For demonstration purposes, the student inventors have packaged the CricSpike tip and its handle as part of a kit that also includes a scalpel to make the neck incision and an endotracheal tube to channel air to the windpipe. The kit also contains a bag valve mask that the medic can attach and squeeze to push air through the tip or tube and into the wounded soldier's lungs.
In demonstrations with a medical mannequin and animal tissue, the students have shown that their prototype components can work.
The main pieces of the students' kit will require much more refinement and testing before they could be used on human patients. But the early prototype impressed the judges at the recent medical device design competitions.
On July 14, the device was awarded second prize in the student project category at the Innovation Lab Research Exhibition, presented at the Central Institute of Healthcare Engineering of Friedrich-Alexander University in Erlangen, Germany.
In May, the CricSpike team also received a third-place prize in the 2016 Johns Hopkins Student Healthcare Design Competition, organized by the university's Center for Bioengineering Innovation and Design. This center is based within the Department of Biomedical Engineering, which is shared by the university's Whiting School of Engineering and its School of Medicine.
In addition, the students have worked with the staff of Johns Hopkins Technology Ventures in obtaining a provisional patent covering the design of their CricSpike components.

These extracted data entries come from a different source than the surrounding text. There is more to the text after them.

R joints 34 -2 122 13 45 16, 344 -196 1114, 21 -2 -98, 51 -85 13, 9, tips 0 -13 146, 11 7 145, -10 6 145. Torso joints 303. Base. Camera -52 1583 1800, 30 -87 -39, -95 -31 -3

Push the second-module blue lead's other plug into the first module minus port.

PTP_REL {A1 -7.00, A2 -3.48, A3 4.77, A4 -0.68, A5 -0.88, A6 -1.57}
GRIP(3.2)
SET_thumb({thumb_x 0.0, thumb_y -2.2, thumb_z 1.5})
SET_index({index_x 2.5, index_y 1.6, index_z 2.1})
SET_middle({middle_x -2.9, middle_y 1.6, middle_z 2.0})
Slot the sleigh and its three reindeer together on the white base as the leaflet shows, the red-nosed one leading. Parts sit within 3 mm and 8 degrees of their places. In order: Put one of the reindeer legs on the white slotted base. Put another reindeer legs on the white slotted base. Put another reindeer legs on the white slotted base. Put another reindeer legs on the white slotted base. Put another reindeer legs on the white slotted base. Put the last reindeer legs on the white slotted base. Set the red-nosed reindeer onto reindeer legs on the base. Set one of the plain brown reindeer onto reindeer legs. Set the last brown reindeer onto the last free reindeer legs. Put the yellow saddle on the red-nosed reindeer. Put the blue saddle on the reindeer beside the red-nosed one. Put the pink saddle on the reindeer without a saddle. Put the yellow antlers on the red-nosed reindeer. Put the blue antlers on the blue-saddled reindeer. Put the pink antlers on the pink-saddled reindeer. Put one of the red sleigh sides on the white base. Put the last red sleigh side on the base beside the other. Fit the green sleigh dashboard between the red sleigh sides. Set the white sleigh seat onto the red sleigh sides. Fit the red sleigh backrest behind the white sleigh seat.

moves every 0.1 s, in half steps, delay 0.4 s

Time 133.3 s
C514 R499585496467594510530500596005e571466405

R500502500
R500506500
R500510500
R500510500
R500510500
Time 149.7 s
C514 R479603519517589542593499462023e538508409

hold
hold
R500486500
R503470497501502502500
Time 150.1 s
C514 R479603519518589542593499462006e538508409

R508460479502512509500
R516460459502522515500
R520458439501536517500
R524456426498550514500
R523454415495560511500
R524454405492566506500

"The students did a great job," said military physician Gilman, the project's sponsor. "But the final prototype was still pretty rough. Relying on 3D printing techniques could only get them to a certain level. The next step in the development process would have to involve production of a more professional prototype."
Team member Qiuyin Ren of Westborough, Mass., a rising senior, said she and the other team members who will return to Johns Hopkins in the fall intend to build a more polished prototype during the coming school year. The student inventors hope a healthcare device maker eventually will license their design and incorporate it into an improved cricothyrotomy kit for combat areas.

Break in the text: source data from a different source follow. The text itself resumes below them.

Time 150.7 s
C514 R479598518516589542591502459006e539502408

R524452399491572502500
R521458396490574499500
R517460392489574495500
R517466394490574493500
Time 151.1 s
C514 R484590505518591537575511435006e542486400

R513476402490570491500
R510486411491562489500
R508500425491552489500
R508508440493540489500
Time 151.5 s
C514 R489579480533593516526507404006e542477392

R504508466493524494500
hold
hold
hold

In addition to Ren and team leader Spina, the students who worked on the CricSpike project were Ryan Walter of Pompano Beach, Fla.; Travis Wallace of Ellington, Conn.; Michael Good of Charlotte, N.C.; Himanshu Dashora of Powell, Ohio; Sondra Rahmeh of Austin, Texas; Jordan Kreger of Tecumseh, Mich.; and Ronak Mehta of Somerset, N.J.
Emergency physician Steven Tropello also provided assistance to the team and is included on the provisional patent. Robert H. Allen, a lecturer in the Department of Biomedical Engineering, served as the team's faculty sponsor.